Shipnuck takes us inside the highs and lows of his PGA Tour career, and is at his best in the section on Mickelson’s collapse at Winged Foot, but short-changed his stunning victory at age 50 in the 2021 PGA Championship. That chapter is a mere six pages.

The book is a breezy read, weighing in at just 239 pages. You know how you go to a movie you really wanted to see and you leave wishing they had cut out at least 45 minutes (I’m looking at you, latest James Bond flick)? Well, Shipnuck’s Phil bio is the opposite. He easily could’ve written another 50, 75, dare I say 100 more pages and readers surely would have eaten them up like cat nip. In short, we didn’t get our fill of Phil.

Who is Phil? Shipnuck presents both the good and bad and leaves it to the reader to decide where they come out in the end. Leave it to two of his longtime Tour breathren to describe him best: “People ask me what he’s like,” says Brian Gay, “and I say, ‘If you ask Phil Mickelson what time it is he’ll tell you how to build a watch.’ ”

And then there’s Stewart Cink: “There are so many stories, but they all have one thing in common: juice. Doesn’t matter what form the juice takes. Needling in the locker room is juice. Money games during practice rounds is juice. Trying to pull off crazy shots with a tournament on the line is definitely juice. Criticizing Tiger’s equipment when he’s on a historic run is a lot of things, but it’s also juice. Phil loves math and computations, and where that stuff meets juice is Vegas, so of course Phil loves it there.
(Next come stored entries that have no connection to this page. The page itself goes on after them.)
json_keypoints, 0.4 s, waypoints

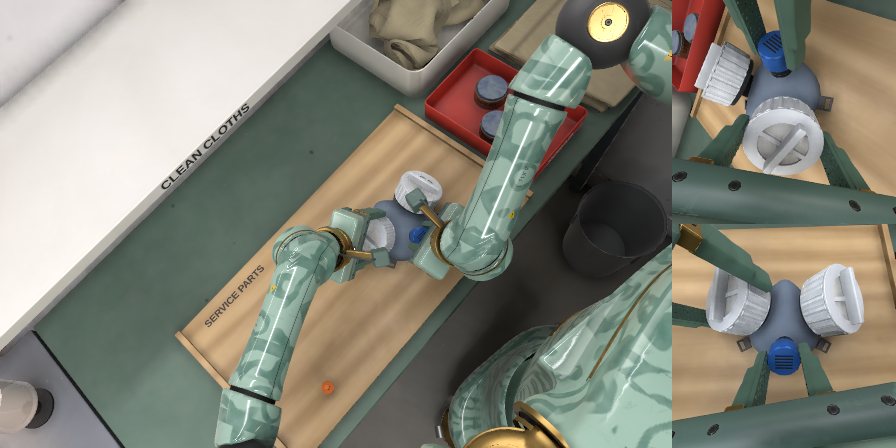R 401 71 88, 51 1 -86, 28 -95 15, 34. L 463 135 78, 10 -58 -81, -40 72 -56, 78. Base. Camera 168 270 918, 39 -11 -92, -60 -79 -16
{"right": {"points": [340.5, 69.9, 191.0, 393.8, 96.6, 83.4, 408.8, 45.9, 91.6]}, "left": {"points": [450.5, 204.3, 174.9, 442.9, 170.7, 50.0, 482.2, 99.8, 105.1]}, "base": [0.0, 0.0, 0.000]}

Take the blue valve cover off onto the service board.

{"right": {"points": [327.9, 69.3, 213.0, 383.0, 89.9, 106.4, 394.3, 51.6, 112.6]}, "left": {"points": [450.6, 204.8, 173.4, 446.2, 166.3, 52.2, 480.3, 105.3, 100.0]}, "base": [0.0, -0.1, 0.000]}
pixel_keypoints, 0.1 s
When you know you don’t have an advantage, but you still want to bet large amounts? That’s juice. Phil is an all-time juice guy.”

While the juiciest material already has been squeezed out and released in excerpts, this book has plenty of juice. I’m still not convinced Shipnuck got to the bottom of the parting of Phil and Bones after 25 years together, but at least Shipnuck called as he put it, “B.S.” and advanced the story. It’s a second-hand quote – as Bones didn’t participate directly in the book either – but this shot from Bones is telling nonetheless.

“Nobody knows Phil Mickelson. Nobody. I spent 25 years standing next to the guy and he’s still a total mystery to me.”

After all these years, Phil revealed too much of his inner thoughts when he phoned Shipnuck in November and spouted off about the Saudis, Jay Monahan and his true feelings about the inner workings of the PGA Tour. But as Shipnuck concludes, Phil is no stranger to controversy. “Somehow he always emerges with his vast fan base intact. Sports fans love a comeback and a redemption story. A more humble, more human, less cartoonish Mickelson figures to be more popular than ever. Come what may, he will survive, because he survives everything.”

What will Phil do next? The way he eventually handles the fall out of his inflammatory comments may shape his legacy in the game and reveal once and for all, who is Phil.